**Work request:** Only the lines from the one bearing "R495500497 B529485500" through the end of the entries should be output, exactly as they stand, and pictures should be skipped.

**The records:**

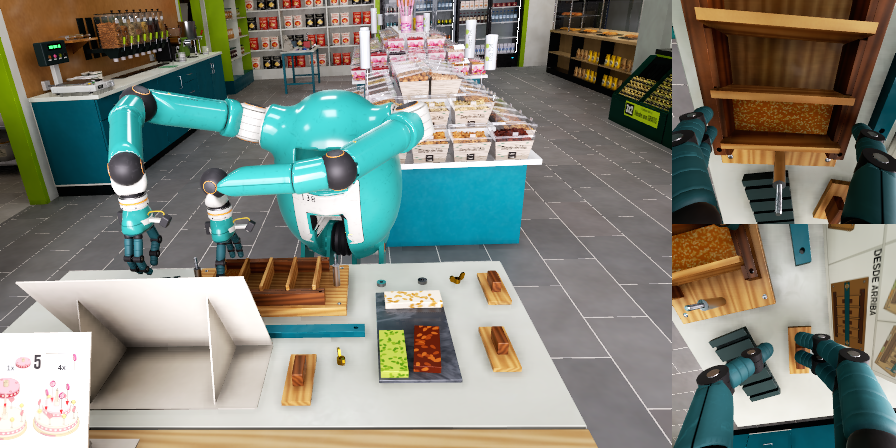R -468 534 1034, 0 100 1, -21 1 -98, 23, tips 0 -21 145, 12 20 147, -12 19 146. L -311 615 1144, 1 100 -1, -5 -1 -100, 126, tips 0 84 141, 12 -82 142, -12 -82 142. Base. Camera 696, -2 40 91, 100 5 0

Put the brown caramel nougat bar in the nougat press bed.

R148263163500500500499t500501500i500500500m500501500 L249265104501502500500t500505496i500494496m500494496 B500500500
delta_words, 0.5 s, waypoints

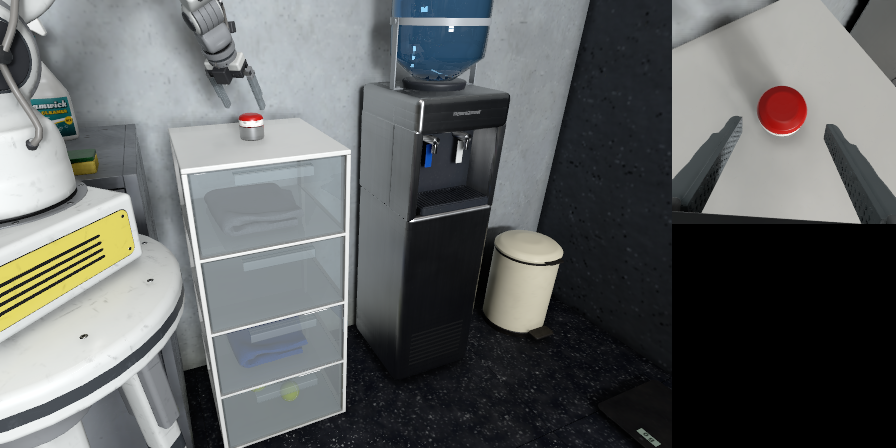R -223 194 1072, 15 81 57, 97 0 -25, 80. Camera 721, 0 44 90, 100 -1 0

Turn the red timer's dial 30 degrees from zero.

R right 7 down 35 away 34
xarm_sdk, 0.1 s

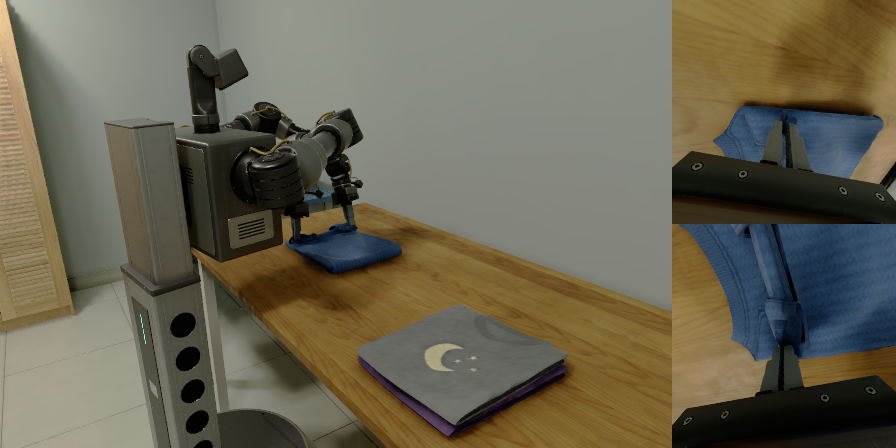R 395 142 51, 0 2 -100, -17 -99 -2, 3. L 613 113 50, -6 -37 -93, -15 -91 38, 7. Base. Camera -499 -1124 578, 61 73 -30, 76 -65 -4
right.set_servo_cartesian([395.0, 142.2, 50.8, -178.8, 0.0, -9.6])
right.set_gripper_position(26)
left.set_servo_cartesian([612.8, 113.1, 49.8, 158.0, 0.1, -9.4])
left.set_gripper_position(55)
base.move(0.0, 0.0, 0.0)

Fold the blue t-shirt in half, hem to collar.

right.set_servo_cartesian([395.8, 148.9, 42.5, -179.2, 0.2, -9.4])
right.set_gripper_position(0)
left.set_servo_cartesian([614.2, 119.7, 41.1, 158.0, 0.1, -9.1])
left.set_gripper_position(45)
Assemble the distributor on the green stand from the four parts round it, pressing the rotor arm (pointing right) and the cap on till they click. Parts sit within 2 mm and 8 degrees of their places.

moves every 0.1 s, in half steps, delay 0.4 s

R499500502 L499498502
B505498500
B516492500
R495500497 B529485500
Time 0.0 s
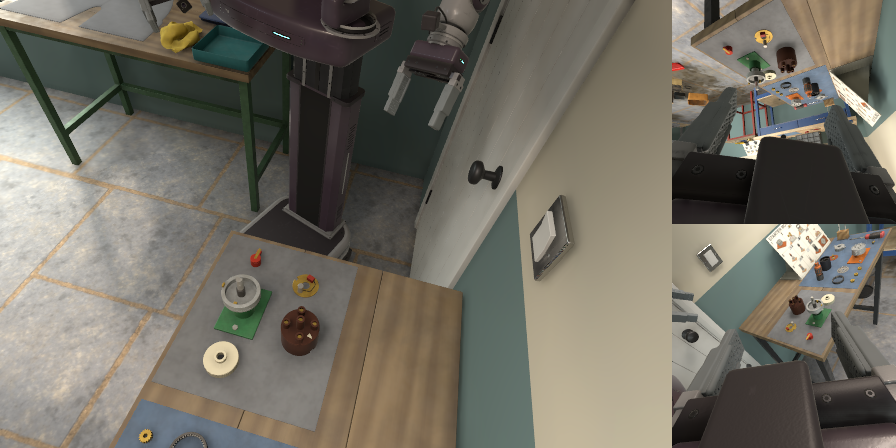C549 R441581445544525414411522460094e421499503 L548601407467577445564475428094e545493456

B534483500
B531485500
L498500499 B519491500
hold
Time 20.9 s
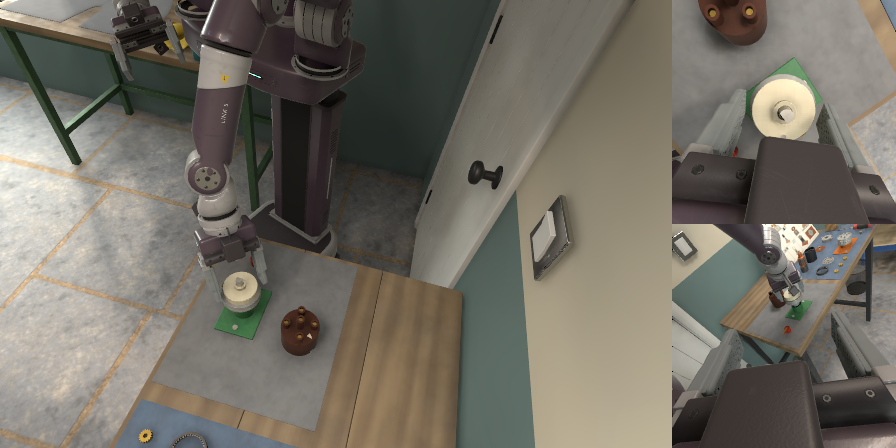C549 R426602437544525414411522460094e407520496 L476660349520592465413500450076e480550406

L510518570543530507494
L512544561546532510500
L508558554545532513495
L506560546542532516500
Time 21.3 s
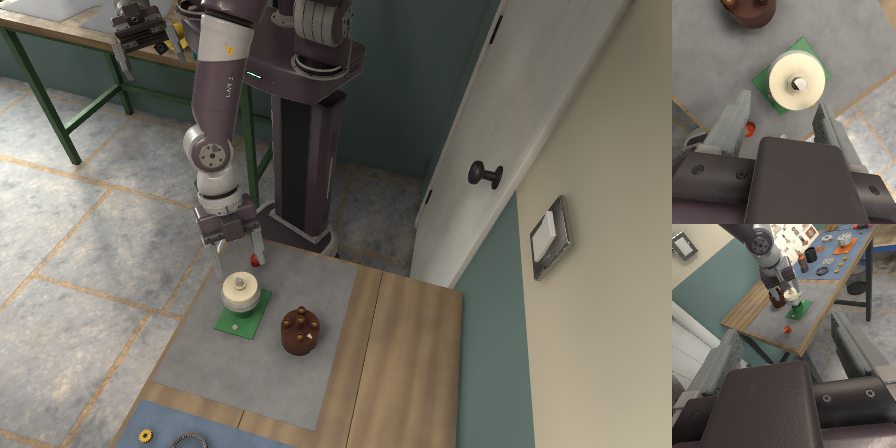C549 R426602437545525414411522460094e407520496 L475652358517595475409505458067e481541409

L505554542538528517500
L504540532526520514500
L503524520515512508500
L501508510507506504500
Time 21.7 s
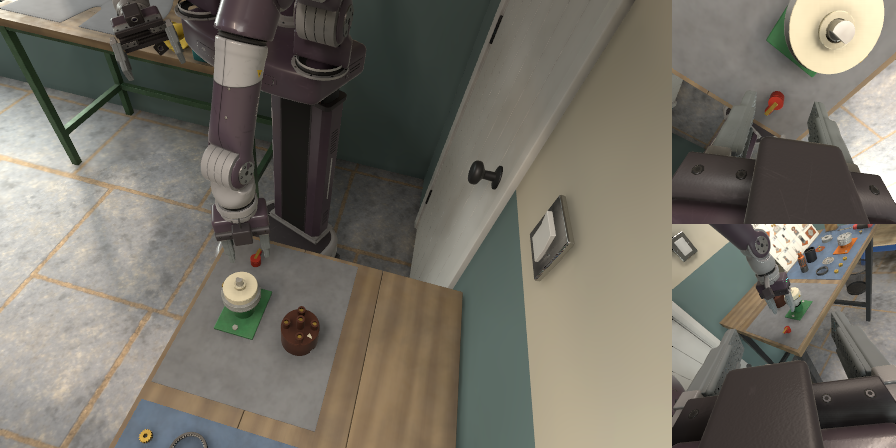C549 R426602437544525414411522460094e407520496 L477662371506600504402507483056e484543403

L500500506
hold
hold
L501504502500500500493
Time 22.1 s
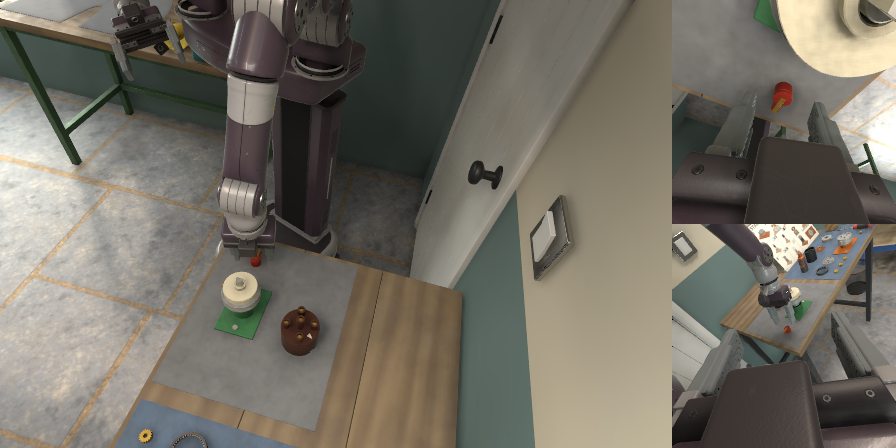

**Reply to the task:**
R495500497 B529485500
Time 0.0 s
C549 R441581445544525414411522460094e421499503 L548601407467577445564475428094e545493456

B534483500
B531485500
L498500499 B519491500
hold
Time 20.9 s
C549 R426602437544525414411522460094e407520496 L476660349520592465413500450076e480550406

L510518570543530507494
L512544561546532510500
L508558554545532513495
L506560546542532516500
Time 21.3 s
C549 R426602437545525414411522460094e407520496 L475652358517595475409505458067e481541409

L505554542538528517500
L504540532526520514500
L503524520515512508500
L501508510507506504500
Time 21.7 s
C549 R426602437544525414411522460094e407520496 L477662371506600504402507483056e484543403

L500500506
hold
hold
L501504502500500500493
Time 22.1 s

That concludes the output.